More specifically, the league will have its hands on bills related to affordable housing, the opioid epidemic, natural disaster preparedness and homelessness. Marijuana, alcohol sales and energy development also are on the CML’s radar, as well as changes to the Public Employees Retirement Association.
The CML writes about its wish list on its website.
“Predictably, there will be new attempts to expand the frontier of marijuana legalization in Colorado,” the CML reports. “Early drafts of legislation that would permit (with local opt-in and approval) licensed premises for onsite, non-smoking marijuana consumption include a number of items of concern to CML. Yet, as the CML Policy Committee and CML Executive Board discussed, municipalities have wide range of views on these issues. At the core, CML’s goal is to ensure absolute local control.
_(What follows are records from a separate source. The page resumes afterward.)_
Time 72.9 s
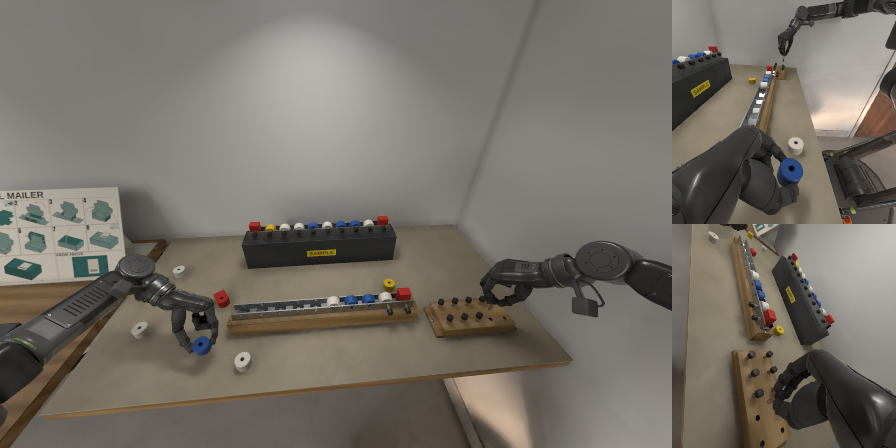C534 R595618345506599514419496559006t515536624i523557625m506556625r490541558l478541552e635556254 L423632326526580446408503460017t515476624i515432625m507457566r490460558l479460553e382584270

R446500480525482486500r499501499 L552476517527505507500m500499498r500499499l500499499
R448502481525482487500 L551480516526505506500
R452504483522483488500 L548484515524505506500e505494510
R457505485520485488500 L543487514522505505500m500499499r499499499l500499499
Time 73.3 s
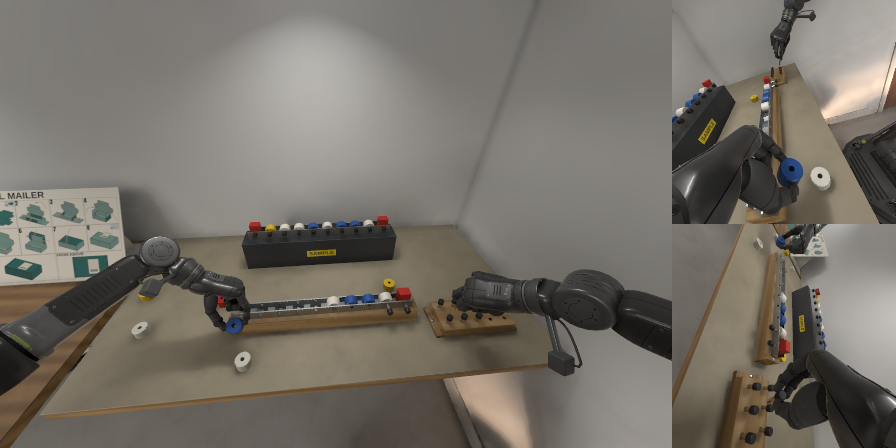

“There also will be more legislation on beer and liquor this session, as the shockwaves from the 2016 shift to allow grocery stores to have multiple licenses to sell beer, wine, and sprits continue to create impacts. Additionally, a provision from the 2016 bill taking effect in 2019 now has people’s full attention. It allows conveniences stores and grocery stores with regular fermented malt beverage licenses to sell full-strength beer without any additional process. CML is working on multiple fronts on these issues.”
On PERA, the Municipal league pledged to be involved in any reforms that come down the legislative pipeline.
“With the ability to be fully funded long before the State and School Divisions, the much better funded Local Government Division can handle a little lighter touch than may be proposed for the rest of the PERA Divisions,” the CML said.